While the United States has a visibly fraught relationship with Arabs and much of the Middle East, how it got that way is a complex story filled with geopolitical intrigue. A new book by a UC Santa Barbara scholar takes a close and revealing look at the pivotal decade that shaped the American experience in the Mideast.
“Imperfect Strangers: Americans, Arabs and U.S.-Middle East Relations in the 1970s” (Cornell University Press, 2016) by Salim Yaqub, a professor of history at UCSB, examines how the U.S. found itself entangled in the region and the rise of Arab-American activism and influence. “A perfect stranger is someone you don’t know at all,” he said. “I’m arguing in the book that the two societies came to know each other better during the ’70s. So they were not perfect strangers anymore, but imperfect strangers. Also imperfect in the sense that they are flawed human beings.”
Yaqub writes largely through the prism of the Arab-Israeli conflict, especially from the 1967 Six-Day War on. He argues that the conflict drove nearly all Middle East-related events, political and military, of the era. Indeed, he sees America’s most lasting diplomatic contribution, the Camp David Accords of 1978, as a significant barrier to a larger, permanent resolution of the conflict.
Yaqub writes that the bilateral peace treaty between Israel and Egypt, though consummated during the presidency of Jimmy Carter, grew out of the Machiavellian diplomacy of a previous secretary of state, Henry Kissinger. The treaty, he argues, accomplished at least two things. To start, removing Egypt from the alliance of Arab actors that opposed Israel weakened the alliance and strengthened Israel. Then, it allowed Egyptian President Anwar Sadat to pivot from the Soviet Union to the U.S., giving the Americans a bigger footprint — and more influence — in the region. “[Kissinger] isn’t trying to resolve the conflict; he’s trying to manage it,” Yaqub said.
“Kissinger’s basic view, I think, was that the overall Arab-Israeli conflict was not something that could be resolved anytime soon, probably not in his lifetime,” Yaqub explained. “What he wanted to do instead was make the situation of Israel more secure in his view. He wanted to shield Israel from international pressure to conduct a full-scale withdrawal from all the territories it has occupied in the 1967 war. He basically agreed with the Israeli view that the borders Israel had prior to the ’67 war were indefensible, and Israeli security required some wider territory under Israeli government control.”

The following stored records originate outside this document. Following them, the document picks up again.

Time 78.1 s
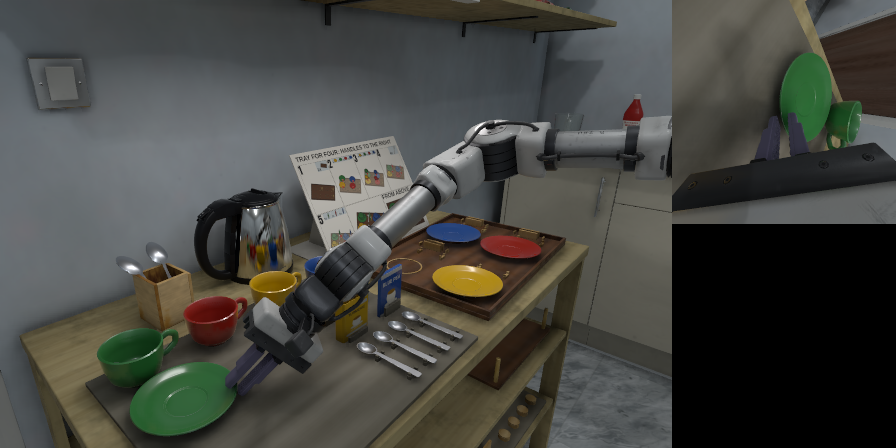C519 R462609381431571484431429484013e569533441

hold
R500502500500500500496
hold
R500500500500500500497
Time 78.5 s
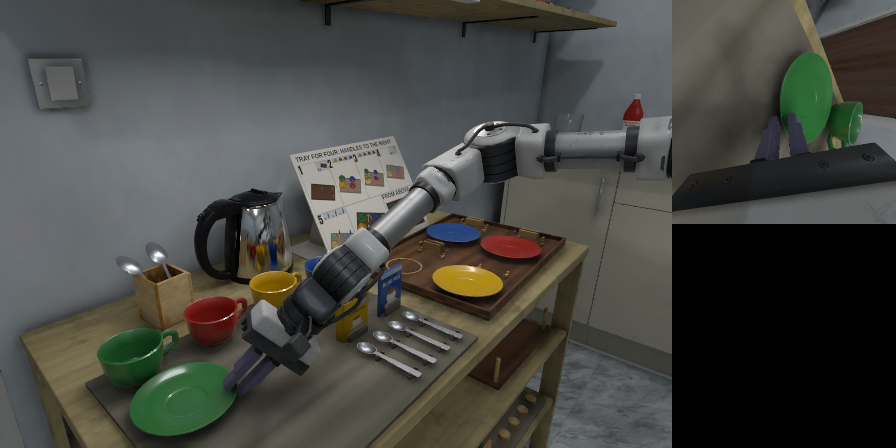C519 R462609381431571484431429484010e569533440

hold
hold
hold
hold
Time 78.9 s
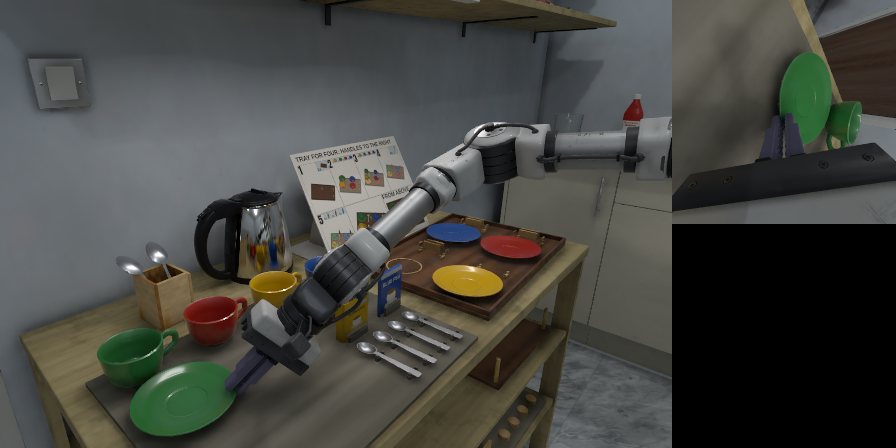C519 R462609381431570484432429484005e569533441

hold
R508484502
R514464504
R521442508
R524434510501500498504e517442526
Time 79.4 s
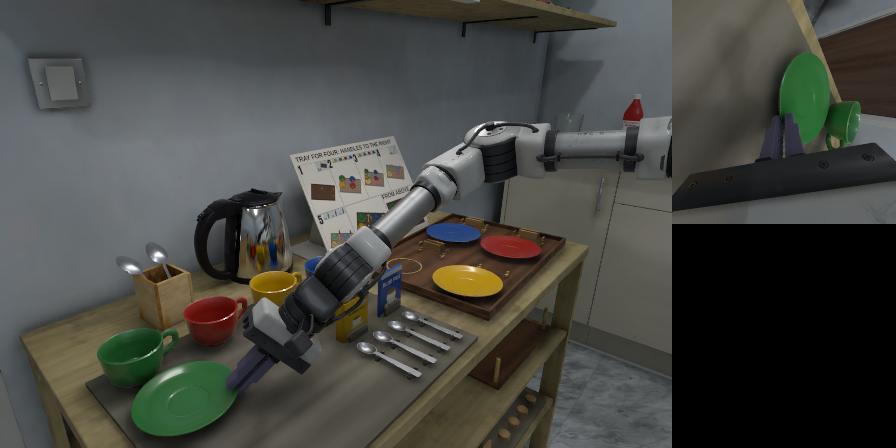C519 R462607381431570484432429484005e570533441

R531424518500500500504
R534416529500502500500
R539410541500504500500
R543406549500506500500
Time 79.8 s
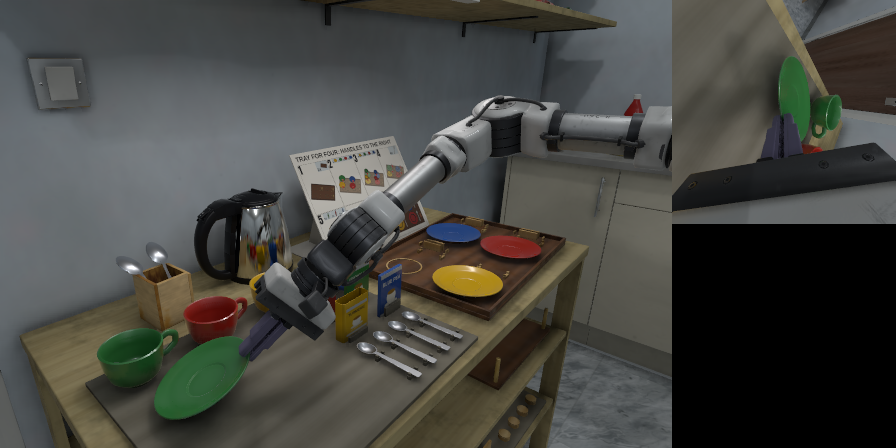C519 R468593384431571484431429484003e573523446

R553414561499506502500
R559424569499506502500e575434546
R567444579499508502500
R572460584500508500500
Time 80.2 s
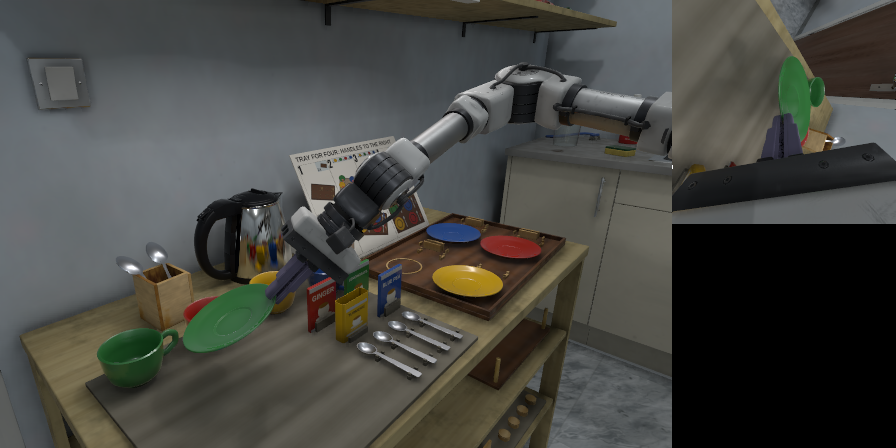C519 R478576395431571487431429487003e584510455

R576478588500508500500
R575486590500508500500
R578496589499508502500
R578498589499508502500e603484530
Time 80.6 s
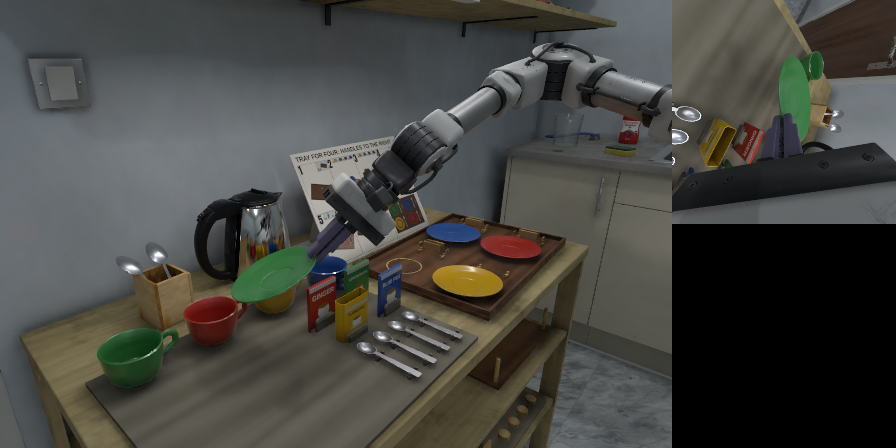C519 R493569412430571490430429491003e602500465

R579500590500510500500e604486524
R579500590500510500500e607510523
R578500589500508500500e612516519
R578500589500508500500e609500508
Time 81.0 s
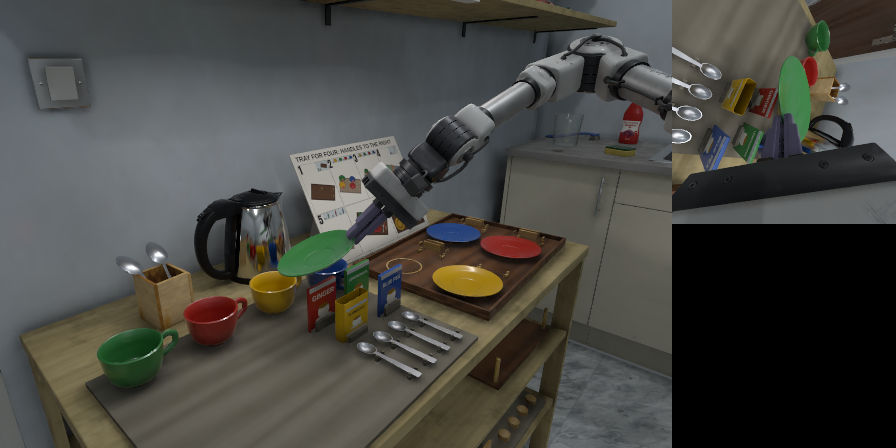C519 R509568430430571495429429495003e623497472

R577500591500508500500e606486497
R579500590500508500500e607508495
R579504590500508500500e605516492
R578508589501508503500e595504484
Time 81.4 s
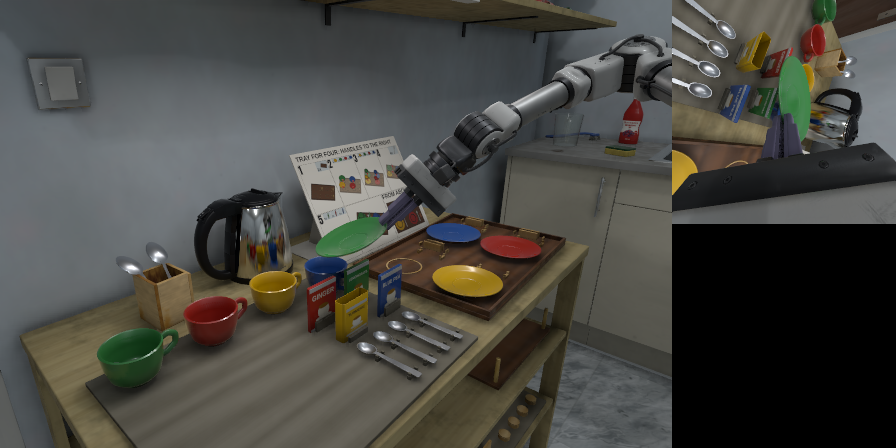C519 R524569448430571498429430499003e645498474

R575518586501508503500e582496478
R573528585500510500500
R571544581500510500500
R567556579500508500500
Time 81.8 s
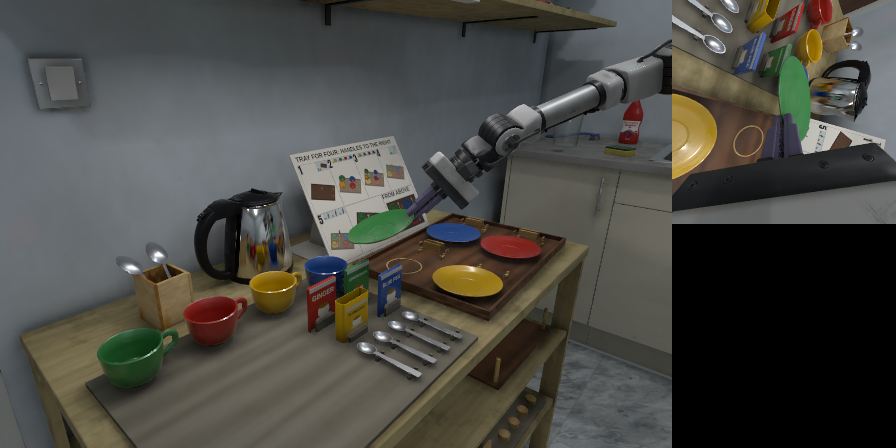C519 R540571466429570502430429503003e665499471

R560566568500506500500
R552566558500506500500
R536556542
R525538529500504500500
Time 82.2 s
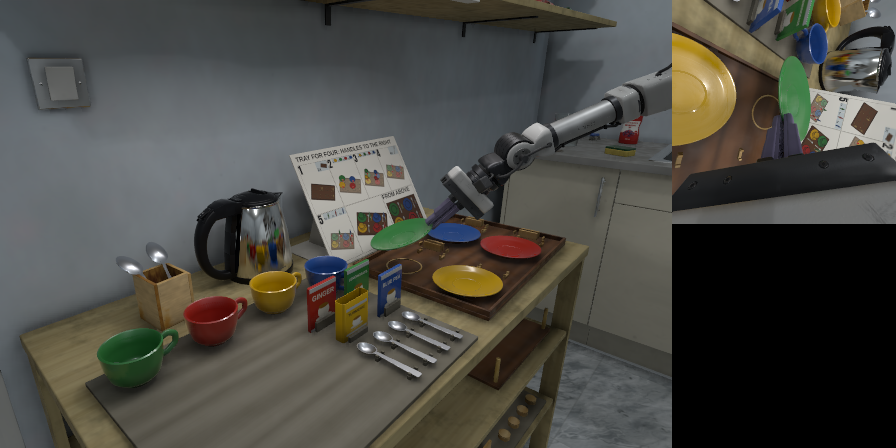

The ’70s were also a time when Arab Americans rose to become influential activists and intellectuals, Yaqub said. Although people of Arab descent had been in the U.S. since the late 19th century, they were overwhelmingly Christian, and identified as Lebanese or Syrian American. But the end of the U.S. immigration quota system in the mid-1960s, which had favored western and northern Europeans, allowed Muslim Arabs from around the world to emigrate to America. “Arab American political activism really takes off after ’67, and becomes more and more prominent into the 1970s,” Yaqub noted.
The Arab oil embargo of the ’70s forced the American public to pay attention to the politics of Mideast and their consequences for U.S. consumers. And that, Yaqub said, gave Arab Americans the opportunity to talk about the issues. With the embargo, he said, “Suddenly millions of Americans are saying, ‘Hey, how come I can’t buy gas? What’s this all about?’ Arab Americans are able to say, ‘Aha! Yes, I’m glad you asked that question. Here’s my take on it.’ ”
For Arab Americans, the ’70s were also period of fluid identity, Yaqub said. Before the end of the ’60s, he explained, the dominant Christian Arabs were generally regarded as “white ethnics” — similar to other immigrants of Mediterranean or even southern European background — and largely assimilated into U.S. culture. Some of the later immigrants, however, were visibly less assimilated and seen as outsiders and not American. Yaqub grants there was deassimilation among some Arab Americans in the ’70s, but argues that it was also a period when “they became more sophisticated and experienced in navigating various elements of American political society — lobbying Congress, communicating with the media, establishing pockets of influence in various elements of the intelligentsia, especially academia.”